In 2003, the grant program awarded about $400,000 to five Brownfields Showcase communities across the U.S. to incorporate smart growth into their planning, revitalization, and/or redevelopment efforts. Using smart growth principles in brownfield redevelopment can create greater benefits from the reuse of these infill sites, reduce demand for land for development on the urban fringe, and improve the air and water quality of the regions in which they are applied. Grant recipients emphasize projects that feature innovative community actions or successful responses to barriers to smart growth implementation and brownfields redevelopment that can be replicated in communities across the country.
City of Allegan, Michigan
EPA will provide funding for the city to conduct an intensive, two-year, citizen-based planning process. This planning will result in the development and adoption of a building code to facilitate brownfield and infill development consistent with the town's vision of stimulating investment and creating a compact, mixed-use, and pedestrian-friendly community.
City of Toledo, Ohio
The Toledo Public School System is currently financing the construction and renovation of schools at a total cost of nearly $800 million over a 12-year period.
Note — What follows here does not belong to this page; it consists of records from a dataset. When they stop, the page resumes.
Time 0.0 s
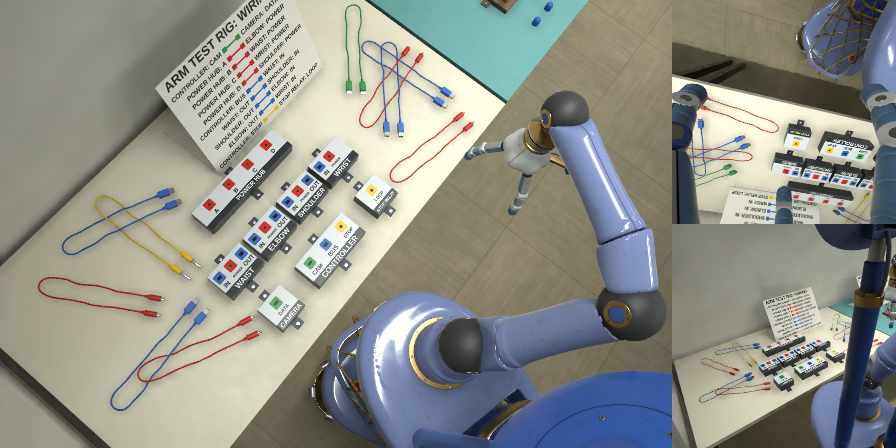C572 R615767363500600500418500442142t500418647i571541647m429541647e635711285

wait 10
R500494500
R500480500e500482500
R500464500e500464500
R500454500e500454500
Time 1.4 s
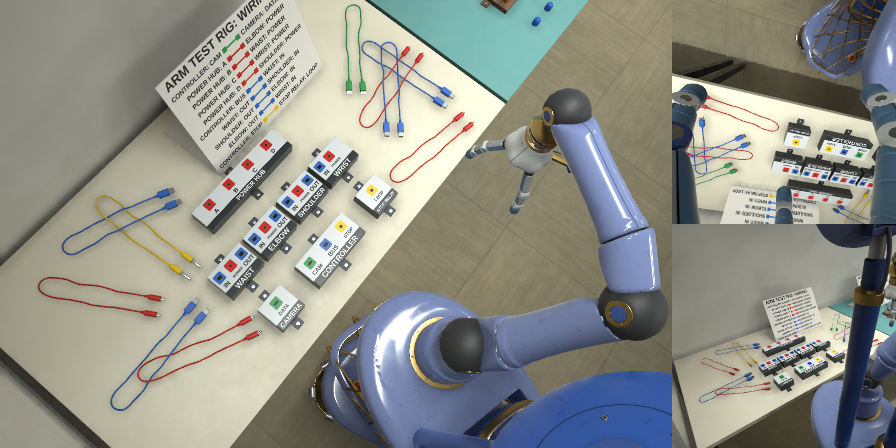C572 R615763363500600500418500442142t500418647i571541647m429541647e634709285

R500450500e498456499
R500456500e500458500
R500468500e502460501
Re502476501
The city would like to leverage this investment and stimulate brownfield redevelopment in neighborhoods where schools are located. EPA funding will help coordinate brownfields redevelopment and school construction/renovation by providing funding that helps the city adopt a ranking system to evaluate development proposals and implement a community involvement plan.
Lancaster County, Pennsylvania
Residents and public officials envision a county where existing urban centers are major hubs of commerce and population. Current traffic and parking standards limit the county's ability to achieve this vision. EPA funding will be used to implement a Neighborhood Revitalization Strategy that promotes investment in the county's historic urban centers and changes current parking and traffic standards, thus removing barriers to smart growth and brownfield redevelopment.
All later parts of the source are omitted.